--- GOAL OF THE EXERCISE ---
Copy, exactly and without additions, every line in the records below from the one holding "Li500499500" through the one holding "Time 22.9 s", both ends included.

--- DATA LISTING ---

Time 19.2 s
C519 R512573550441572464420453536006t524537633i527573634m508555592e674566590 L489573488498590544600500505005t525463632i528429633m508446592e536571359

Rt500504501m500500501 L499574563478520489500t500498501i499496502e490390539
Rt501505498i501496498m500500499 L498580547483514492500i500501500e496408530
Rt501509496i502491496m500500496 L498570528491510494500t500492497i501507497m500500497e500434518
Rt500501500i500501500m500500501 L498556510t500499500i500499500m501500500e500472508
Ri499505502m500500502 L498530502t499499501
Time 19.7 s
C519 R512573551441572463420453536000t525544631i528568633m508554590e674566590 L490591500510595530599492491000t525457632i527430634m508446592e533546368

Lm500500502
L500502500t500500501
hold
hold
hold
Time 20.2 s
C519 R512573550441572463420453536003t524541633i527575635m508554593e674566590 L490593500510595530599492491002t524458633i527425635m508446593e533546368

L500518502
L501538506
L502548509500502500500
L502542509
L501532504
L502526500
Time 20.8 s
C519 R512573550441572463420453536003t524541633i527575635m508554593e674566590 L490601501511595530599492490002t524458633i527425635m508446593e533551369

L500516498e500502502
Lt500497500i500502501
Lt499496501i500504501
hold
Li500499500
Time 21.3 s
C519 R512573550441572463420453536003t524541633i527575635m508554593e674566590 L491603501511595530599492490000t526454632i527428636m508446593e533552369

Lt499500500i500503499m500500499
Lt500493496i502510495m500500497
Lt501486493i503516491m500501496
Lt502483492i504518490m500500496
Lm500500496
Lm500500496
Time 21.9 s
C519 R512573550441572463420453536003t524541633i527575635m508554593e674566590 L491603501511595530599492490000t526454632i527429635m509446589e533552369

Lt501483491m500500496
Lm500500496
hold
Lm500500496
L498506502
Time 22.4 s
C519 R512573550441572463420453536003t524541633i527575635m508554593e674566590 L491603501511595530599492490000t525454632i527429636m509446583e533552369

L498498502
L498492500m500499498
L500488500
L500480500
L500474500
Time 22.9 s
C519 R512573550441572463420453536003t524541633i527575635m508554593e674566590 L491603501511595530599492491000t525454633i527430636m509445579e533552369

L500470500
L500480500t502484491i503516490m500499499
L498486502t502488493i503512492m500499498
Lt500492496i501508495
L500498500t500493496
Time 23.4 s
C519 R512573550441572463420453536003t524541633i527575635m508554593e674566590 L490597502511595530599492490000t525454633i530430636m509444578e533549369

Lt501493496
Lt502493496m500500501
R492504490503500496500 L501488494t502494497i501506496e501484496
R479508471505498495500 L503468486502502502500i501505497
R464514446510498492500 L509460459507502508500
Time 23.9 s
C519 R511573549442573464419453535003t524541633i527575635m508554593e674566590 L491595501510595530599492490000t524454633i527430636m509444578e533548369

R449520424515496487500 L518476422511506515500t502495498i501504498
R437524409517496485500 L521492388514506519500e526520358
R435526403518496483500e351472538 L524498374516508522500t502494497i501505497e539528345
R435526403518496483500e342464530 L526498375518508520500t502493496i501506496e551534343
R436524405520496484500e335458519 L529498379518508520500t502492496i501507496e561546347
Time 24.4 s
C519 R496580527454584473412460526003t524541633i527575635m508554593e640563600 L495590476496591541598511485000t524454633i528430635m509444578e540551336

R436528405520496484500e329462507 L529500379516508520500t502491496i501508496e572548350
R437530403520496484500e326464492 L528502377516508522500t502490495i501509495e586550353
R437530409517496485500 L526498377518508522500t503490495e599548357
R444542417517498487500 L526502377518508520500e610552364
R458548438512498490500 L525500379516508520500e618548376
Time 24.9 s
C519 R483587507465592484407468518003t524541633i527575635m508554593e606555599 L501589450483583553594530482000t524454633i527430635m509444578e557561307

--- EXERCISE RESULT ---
Li500499500
Time 21.3 s
C519 R512573550441572463420453536003t524541633i527575635m508554593e674566590 L491603501511595530599492490000t526454632i527428636m508446593e533552369

Lt499500500i500503499m500500499
Lt500493496i502510495m500500497
Lt501486493i503516491m500501496
Lt502483492i504518490m500500496
Lm500500496
Lm500500496
Time 21.9 s
C519 R512573550441572463420453536003t524541633i527575635m508554593e674566590 L491603501511595530599492490000t526454632i527429635m509446589e533552369

Lt501483491m500500496
Lm500500496
hold
Lm500500496
L498506502
Time 22.4 s
C519 R512573550441572463420453536003t524541633i527575635m508554593e674566590 L491603501511595530599492490000t525454632i527429636m509446583e533552369

L498498502
L498492500m500499498
L500488500
L500480500
L500474500
Time 22.9 s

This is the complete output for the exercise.